Tips Memeriksa Ban Mobil Agar Aman Digunakan Saat Mudik

Pemeriksaan kondisi ban mobil sebelum mudik sangat penting untuk memastikan perjalanan jauh tetap aman, nyaman, dan terhindar dari risiko ban pecah di jalan.

Pemeriksaan kondisi ban mobil sebelum mudik
Pemeriksaan kondisi ban mobil sebelum mudik

Bookieindonesia.comJakarta – Musim mudik diperkirakan akan berlangsung dalam waktu dekat. Kementerian Perhubungan memperkirakan sekitar 76,24 juta orang akan melakukan perjalanan menggunakan kendaraan pribadi, terutama mobil. Sebelum memulai perjalanan jauh, penting bagi pemilik kendaraan untuk memastikan kondisi mobil dalam keadaan baik, termasuk komponen ban.

Ban merupakan satu-satunya bagian kendaraan yang langsung bersentuhan dengan permukaan jalan. Karena itu, kondisi ban sangat berpengaruh terhadap keamanan dan kenyamanan selama berkendara.

Ban yang sudah aus atau kualitasnya menurun dapat meningkatkan risiko kecelakaan. Daya cengkeram ban terhadap jalan menjadi lebih lemah sehingga pengemudi akan kesulitan mengendalikan kendaraan, terutama saat melintasi jalan licin, tanjakan, maupun turunan.

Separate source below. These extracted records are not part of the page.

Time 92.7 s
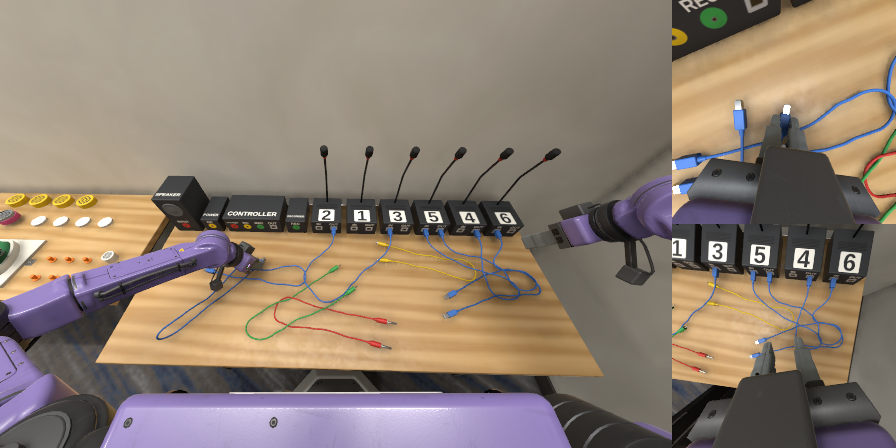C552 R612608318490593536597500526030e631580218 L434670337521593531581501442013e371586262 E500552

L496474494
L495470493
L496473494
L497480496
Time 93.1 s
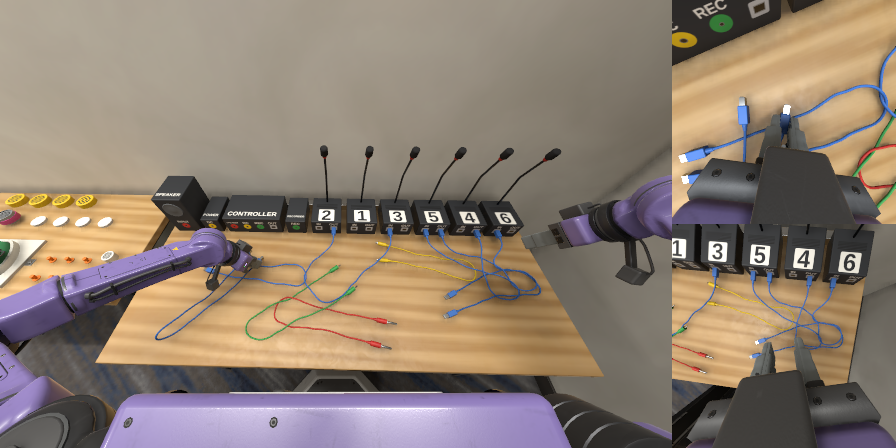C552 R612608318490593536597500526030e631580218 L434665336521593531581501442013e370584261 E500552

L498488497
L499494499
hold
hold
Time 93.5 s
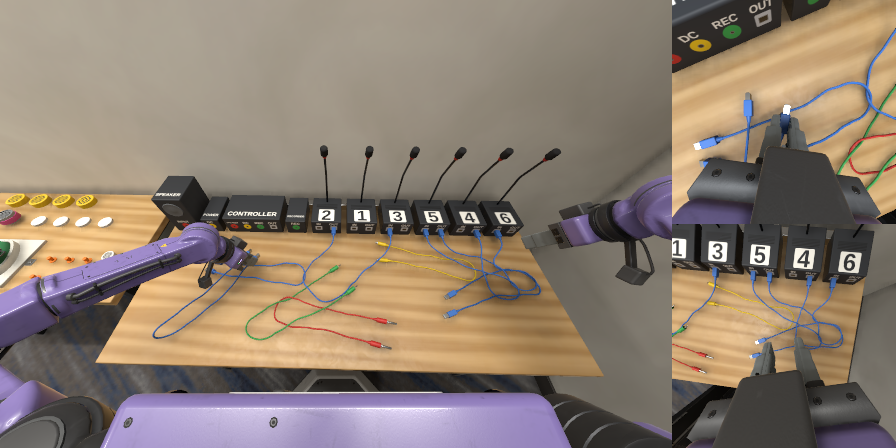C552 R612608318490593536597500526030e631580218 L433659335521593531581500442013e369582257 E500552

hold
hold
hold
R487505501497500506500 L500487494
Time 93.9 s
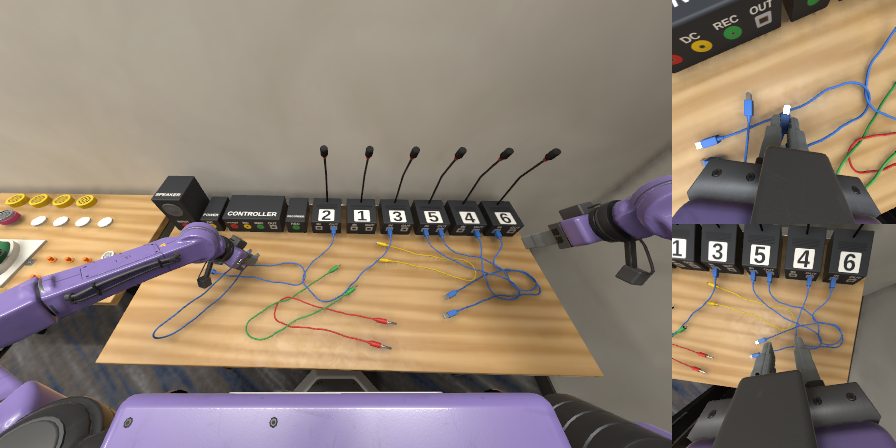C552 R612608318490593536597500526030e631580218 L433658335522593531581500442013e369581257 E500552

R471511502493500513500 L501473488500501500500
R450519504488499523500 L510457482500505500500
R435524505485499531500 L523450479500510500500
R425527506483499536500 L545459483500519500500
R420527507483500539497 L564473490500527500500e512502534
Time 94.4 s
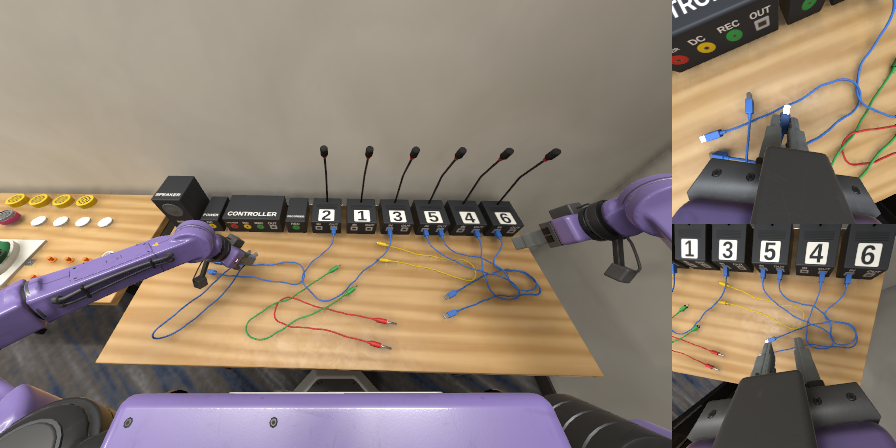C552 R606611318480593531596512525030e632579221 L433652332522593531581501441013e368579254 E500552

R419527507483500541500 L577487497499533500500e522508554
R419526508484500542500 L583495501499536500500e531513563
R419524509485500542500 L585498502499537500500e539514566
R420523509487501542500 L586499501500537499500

Jika tetap dipaksakan digunakan dalam kondisi buruk, ban juga berpotensi pecah secara tiba-tiba di tengah perjalanan. Situasi tersebut tentu bisa merepotkan pengemudi, terlebih jika lokasi kejadian jauh dari bengkel atau fasilitas perbaikan.

Oleh karena itu, pemeriksaan kondisi ban menjadi salah satu hal penting yang perlu dilakukan sebelum melakukan perjalanan mudik. Berikut beberapa cara untuk memastikan ban mobil masih layak digunakan.

1. Periksa indikator keausan ban (TWI)

Pengendara dapat memantau tingkat keausan ban melalui Tread Wear Indicator (TWI) yang terdapat pada permukaan ban. Indikator ini membantu mengetahui apakah ketebalan tapak ban masih dalam batas aman.

Apabila kembangan ban sudah menipis dan mendekati batas sekitar 1,6 mm, ban sebaiknya segera diganti. Kembangan ban berfungsi menjaga traksi agar mobil tetap stabil saat melaju di jalan.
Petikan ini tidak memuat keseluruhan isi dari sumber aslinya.